I am not using bound since I need to run this all the time and I need the data to be uploaded immediately . Any solution?

EDIT: this my desired behavior:

I am receiving messages via pubsub. Each message should be stored in its own file in GCS as rough data, execute some processing on the data, and then save it to big query- having the file name in the data.

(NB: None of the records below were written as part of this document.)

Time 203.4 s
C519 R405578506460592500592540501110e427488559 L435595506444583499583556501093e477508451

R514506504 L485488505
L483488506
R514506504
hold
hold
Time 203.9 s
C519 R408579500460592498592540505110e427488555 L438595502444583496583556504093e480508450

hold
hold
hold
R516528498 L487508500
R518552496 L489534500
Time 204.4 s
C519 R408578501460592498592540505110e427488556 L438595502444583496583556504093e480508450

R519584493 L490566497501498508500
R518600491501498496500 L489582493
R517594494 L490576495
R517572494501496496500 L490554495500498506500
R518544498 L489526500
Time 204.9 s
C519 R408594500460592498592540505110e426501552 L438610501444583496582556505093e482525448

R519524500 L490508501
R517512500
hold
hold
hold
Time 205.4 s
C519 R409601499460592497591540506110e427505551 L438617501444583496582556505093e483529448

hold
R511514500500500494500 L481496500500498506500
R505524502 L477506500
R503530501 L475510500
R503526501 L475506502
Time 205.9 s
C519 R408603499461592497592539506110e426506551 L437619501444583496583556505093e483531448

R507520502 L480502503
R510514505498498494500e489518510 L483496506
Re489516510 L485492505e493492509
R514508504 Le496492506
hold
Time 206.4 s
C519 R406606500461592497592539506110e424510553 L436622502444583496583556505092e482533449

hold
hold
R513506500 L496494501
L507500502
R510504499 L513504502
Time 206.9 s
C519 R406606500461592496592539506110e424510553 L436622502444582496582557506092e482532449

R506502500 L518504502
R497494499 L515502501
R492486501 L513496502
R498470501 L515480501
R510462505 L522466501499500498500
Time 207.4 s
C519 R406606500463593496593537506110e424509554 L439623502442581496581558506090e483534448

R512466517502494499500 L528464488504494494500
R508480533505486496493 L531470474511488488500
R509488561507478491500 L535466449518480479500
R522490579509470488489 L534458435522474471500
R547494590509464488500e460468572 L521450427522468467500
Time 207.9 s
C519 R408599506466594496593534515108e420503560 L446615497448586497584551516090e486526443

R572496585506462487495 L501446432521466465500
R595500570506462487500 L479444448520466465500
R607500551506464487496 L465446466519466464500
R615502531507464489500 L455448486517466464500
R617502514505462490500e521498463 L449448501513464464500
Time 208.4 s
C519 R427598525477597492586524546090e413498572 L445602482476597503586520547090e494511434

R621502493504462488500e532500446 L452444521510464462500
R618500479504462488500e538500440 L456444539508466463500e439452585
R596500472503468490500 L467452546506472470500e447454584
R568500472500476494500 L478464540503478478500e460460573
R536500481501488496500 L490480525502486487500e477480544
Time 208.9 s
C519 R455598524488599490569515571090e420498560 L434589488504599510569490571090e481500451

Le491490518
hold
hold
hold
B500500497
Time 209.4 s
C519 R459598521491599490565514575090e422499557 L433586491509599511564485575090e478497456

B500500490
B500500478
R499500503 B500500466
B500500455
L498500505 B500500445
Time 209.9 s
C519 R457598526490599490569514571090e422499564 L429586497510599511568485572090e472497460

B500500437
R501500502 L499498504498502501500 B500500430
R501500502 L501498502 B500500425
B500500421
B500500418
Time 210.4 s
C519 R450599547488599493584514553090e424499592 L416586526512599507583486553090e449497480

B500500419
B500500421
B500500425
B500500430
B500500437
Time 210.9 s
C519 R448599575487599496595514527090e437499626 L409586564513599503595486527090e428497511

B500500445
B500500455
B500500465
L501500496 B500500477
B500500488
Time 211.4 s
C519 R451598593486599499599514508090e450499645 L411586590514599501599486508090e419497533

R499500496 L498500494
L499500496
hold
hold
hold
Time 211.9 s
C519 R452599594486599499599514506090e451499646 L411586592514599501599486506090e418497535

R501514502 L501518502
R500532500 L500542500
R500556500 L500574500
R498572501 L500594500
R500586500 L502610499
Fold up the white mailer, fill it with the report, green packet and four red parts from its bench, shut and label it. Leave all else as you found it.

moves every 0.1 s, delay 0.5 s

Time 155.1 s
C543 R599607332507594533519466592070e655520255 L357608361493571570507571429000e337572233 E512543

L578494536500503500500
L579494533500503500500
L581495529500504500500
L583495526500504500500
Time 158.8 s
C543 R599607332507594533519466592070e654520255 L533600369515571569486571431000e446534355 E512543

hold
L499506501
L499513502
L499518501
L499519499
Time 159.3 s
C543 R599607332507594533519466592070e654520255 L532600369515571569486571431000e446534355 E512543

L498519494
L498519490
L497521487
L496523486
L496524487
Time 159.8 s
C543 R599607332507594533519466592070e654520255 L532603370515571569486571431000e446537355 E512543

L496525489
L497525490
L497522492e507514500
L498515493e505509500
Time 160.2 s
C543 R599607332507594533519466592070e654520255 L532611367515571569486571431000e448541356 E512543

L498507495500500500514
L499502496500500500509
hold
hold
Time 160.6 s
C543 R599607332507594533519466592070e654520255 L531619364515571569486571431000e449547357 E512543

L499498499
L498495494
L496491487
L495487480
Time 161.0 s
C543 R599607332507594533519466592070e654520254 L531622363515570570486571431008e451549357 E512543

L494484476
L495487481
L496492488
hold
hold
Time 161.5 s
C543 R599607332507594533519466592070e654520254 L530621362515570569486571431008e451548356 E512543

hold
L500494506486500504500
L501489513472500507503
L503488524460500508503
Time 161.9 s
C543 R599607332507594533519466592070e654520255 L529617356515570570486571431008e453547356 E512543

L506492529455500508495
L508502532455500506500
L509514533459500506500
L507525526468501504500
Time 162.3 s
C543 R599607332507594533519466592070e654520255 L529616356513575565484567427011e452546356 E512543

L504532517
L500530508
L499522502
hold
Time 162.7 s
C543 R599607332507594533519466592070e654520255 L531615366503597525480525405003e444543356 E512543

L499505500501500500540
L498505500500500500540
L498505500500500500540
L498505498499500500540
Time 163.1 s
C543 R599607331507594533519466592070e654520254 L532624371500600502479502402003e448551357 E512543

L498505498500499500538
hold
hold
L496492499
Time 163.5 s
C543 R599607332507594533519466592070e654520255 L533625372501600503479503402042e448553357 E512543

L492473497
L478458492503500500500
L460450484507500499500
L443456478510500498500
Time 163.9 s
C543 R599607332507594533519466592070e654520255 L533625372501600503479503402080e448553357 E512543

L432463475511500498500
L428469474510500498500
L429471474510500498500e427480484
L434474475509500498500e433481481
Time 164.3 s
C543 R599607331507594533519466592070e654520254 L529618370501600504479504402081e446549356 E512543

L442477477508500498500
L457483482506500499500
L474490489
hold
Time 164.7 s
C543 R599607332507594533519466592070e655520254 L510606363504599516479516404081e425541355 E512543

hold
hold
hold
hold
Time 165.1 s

Data should be seen immediately after received in BQ example :

data published to pubsub : {a:1, b:2} 
data saved to GCS file UUID: A1F432 
data processing :  {a:1, b:2} -> 
                   {a:11, b: 22} -> 
                   {fileName: A1F432, data: {a:11, b: 22}} 
data in BQ : {fileName: A1F432, data: {a:11, b: 22}} 

the idea is that the processed data is stored in BQ having a link to the Rough data stored in GCS


回答1:


Currently we don't support writing unbounded collections in TextIO.Write. See related question.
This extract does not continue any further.